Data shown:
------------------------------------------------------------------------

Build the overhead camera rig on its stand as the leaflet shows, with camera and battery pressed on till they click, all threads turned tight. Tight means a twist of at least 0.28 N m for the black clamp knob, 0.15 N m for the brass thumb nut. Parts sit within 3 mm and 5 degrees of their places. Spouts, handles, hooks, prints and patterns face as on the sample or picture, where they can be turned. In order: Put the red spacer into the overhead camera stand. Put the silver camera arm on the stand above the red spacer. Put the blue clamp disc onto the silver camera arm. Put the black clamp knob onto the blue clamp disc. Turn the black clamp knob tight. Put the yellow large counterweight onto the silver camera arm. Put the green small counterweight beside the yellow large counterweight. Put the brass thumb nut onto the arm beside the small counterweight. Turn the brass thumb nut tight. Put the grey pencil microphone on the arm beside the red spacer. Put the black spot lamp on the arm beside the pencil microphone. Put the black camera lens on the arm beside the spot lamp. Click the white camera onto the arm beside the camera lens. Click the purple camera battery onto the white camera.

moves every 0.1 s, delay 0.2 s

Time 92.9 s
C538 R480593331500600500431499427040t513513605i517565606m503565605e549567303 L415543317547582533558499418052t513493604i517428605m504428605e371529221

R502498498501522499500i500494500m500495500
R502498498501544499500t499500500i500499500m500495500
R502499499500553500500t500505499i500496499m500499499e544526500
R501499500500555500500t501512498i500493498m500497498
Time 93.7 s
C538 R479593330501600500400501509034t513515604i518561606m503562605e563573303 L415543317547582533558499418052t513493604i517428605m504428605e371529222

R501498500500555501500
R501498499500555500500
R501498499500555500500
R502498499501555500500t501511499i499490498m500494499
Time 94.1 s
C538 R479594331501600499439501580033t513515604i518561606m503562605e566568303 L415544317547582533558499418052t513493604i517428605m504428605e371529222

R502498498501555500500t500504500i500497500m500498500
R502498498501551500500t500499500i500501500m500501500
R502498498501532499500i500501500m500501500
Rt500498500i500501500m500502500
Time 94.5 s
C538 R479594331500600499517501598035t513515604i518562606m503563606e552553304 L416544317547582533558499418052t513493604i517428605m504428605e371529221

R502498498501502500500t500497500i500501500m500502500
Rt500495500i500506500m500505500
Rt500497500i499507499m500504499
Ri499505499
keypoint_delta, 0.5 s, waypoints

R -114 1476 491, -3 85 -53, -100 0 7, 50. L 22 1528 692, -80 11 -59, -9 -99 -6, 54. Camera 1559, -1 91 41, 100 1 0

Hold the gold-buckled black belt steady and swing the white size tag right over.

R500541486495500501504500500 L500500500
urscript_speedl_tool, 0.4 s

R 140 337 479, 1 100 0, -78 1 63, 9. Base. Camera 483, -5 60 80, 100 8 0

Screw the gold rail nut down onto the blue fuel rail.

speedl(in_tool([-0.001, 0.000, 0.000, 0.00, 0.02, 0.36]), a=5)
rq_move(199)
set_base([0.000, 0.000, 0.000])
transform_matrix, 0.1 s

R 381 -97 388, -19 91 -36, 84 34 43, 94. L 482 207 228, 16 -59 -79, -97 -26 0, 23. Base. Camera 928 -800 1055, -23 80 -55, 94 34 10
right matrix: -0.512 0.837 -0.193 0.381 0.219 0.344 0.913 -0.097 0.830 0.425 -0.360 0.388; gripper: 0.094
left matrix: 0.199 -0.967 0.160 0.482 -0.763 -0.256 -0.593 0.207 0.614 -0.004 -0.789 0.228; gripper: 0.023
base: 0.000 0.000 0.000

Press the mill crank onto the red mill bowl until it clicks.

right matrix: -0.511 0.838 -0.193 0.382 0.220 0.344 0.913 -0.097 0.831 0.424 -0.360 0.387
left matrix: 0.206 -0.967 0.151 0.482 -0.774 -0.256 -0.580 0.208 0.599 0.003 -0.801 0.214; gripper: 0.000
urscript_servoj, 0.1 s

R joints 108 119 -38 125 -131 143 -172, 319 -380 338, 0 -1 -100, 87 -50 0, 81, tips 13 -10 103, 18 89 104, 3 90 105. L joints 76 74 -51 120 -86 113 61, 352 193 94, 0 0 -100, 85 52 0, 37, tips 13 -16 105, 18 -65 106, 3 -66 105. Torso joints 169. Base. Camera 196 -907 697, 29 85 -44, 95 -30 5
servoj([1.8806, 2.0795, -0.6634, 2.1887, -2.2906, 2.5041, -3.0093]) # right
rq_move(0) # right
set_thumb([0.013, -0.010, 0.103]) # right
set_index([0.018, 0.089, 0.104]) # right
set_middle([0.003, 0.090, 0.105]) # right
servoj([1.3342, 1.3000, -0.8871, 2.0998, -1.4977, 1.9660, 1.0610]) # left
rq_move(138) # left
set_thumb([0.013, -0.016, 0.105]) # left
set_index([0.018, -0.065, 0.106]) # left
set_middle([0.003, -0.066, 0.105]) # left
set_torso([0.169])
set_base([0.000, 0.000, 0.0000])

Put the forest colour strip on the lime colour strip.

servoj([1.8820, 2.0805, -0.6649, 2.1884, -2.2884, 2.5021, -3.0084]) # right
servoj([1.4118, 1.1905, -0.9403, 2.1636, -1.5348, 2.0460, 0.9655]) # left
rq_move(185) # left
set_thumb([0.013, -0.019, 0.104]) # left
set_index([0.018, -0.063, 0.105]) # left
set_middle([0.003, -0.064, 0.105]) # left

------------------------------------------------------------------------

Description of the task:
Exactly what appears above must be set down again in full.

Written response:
Build the overhead camera rig on its stand as the leaflet shows, with camera and battery pressed on till they click, all threads turned tight. Tight means a twist of at least 0.28 N m for the black clamp knob, 0.15 N m for the brass thumb nut. Parts sit within 3 mm and 5 degrees of their places. Spouts, handles, hooks, prints and patterns face as on the sample or picture, where they can be turned. In order: Put the red spacer into the overhead camera stand. Put the silver camera arm on the stand above the red spacer. Put the blue clamp disc onto the silver camera arm. Put the black clamp knob onto the blue clamp disc. Turn the black clamp knob tight. Put the yellow large counterweight onto the silver camera arm. Put the green small counterweight beside the yellow large counterweight. Put the brass thumb nut onto the arm beside the small counterweight. Turn the brass thumb nut tight. Put the grey pencil microphone on the arm beside the red spacer. Put the black spot lamp on the arm beside the pencil microphone. Put the black camera lens on the arm beside the spot lamp. Click the white camera onto the arm beside the camera lens. Click the purple camera battery onto the white camera.

moves every 0.1 s, delay 0.2 s

Time 92.9 s
C538 R480593331500600500431499427040t513513605i517565606m503565605e549567303 L415543317547582533558499418052t513493604i517428605m504428605e371529221

R502498498501522499500i500494500m500495500
R502498498501544499500t499500500i500499500m500495500
R502499499500553500500t500505499i500496499m500499499e544526500
R501499500500555500500t501512498i500493498m500497498
Time 93.7 s
C538 R479593330501600500400501509034t513515604i518561606m503562605e563573303 L415543317547582533558499418052t513493604i517428605m504428605e371529222

R501498500500555501500
R501498499500555500500
R501498499500555500500
R502498499501555500500t501511499i499490498m500494499
Time 94.1 s
C538 R479594331501600499439501580033t513515604i518561606m503562605e566568303 L415544317547582533558499418052t513493604i517428605m504428605e371529222

R502498498501555500500t500504500i500497500m500498500
R502498498501551500500t500499500i500501500m500501500
R502498498501532499500i500501500m500501500
Rt500498500i500501500m500502500
Time 94.5 s
C538 R479594331500600499517501598035t513515604i518562606m503563606e552553304 L416544317547582533558499418052t513493604i517428605m504428605e371529221

R502498498501502500500t500497500i500501500m500502500
Rt500495500i500506500m500505500
Rt500497500i499507499m500504499
Ri499505499
keypoint_delta, 0.5 s, waypoints

R -114 1476 491, -3 85 -53, -100 0 7, 50. L 22 1528 692, -80 11 -59, -9 -99 -6, 54. Camera 1559, -1 91 41, 100 1 0

Hold the gold-buckled black belt steady and swing the white size tag right over.

R500541486495500501504500500 L500500500
urscript_speedl_tool, 0.4 s

R 140 337 479, 1 100 0, -78 1 63, 9. Base. Camera 483, -5 60 80, 100 8 0

Screw the gold rail nut down onto the blue fuel rail.

speedl(in_tool([-0.001, 0.000, 0.000, 0.00, 0.02, 0.36]), a=5)
rq_move(199)
set_base([0.000, 0.000, 0.000])
transform_matrix, 0.1 s

R 381 -97 388, -19 91 -36, 84 34 43, 94. L 482 207 228, 16 -59 -79, -97 -26 0, 23. Base. Camera 928 -800 1055, -23 80 -55, 94 34 10
right matrix: -0.512 0.837 -0.193 0.381 0.219 0.344 0.913 -0.097 0.830 0.425 -0.360 0.388; gripper: 0.094
left matrix: 0.199 -0.967 0.160 0.482 -0.763 -0.256 -0.593 0.207 0.614 -0.004 -0.789 0.228; gripper: 0.023
base: 0.000 0.000 0.000

Press the mill crank onto the red mill bowl until it clicks.

right matrix: -0.511 0.838 -0.193 0.382 0.220 0.344 0.913 -0.097 0.831 0.424 -0.360 0.387
left matrix: 0.206 -0.967 0.151 0.482 -0.774 -0.256 -0.580 0.208 0.599 0.003 -0.801 0.214; gripper: 0.000
urscript_servoj, 0.1 s

R joints 108 119 -38 125 -131 143 -172, 319 -380 338, 0 -1 -100, 87 -50 0, 81, tips 13 -10 103, 18 89 104, 3 90 105. L joints 76 74 -51 120 -86 113 61, 352 193 94, 0 0 -100, 85 52 0, 37, tips 13 -16 105, 18 -65 106, 3 -66 105. Torso joints 169. Base. Camera 196 -907 697, 29 85 -44, 95 -30 5
servoj([1.8806, 2.0795, -0.6634, 2.1887, -2.2906, 2.5041, -3.0093]) # right
rq_move(0) # right
set_thumb([0.013, -0.010, 0.103]) # right
set_index([0.018, 0.089, 0.104]) # right
set_middle([0.003, 0.090, 0.105]) # right
servoj([1.3342, 1.3000, -0.8871, 2.0998, -1.4977, 1.9660, 1.0610]) # left
rq_move(138) # left
set_thumb([0.013, -0.016, 0.105]) # left
set_index([0.018, -0.065, 0.106]) # left
set_middle([0.003, -0.066, 0.105]) # left
set_torso([0.169])
set_base([0.000, 0.000, 0.0000])

Put the forest colour strip on the lime colour strip.

servoj([1.8820, 2.0805, -0.6649, 2.1884, -2.2884, 2.5021, -3.0084]) # right
servoj([1.4118, 1.1905, -0.9403, 2.1636, -1.5348, 2.0460, 0.9655]) # left
rq_move(185) # left
set_thumb([0.013, -0.019, 0.104]) # left
set_index([0.018, -0.063, 0.105]) # left
set_middle([0.003, -0.064, 0.105]) # left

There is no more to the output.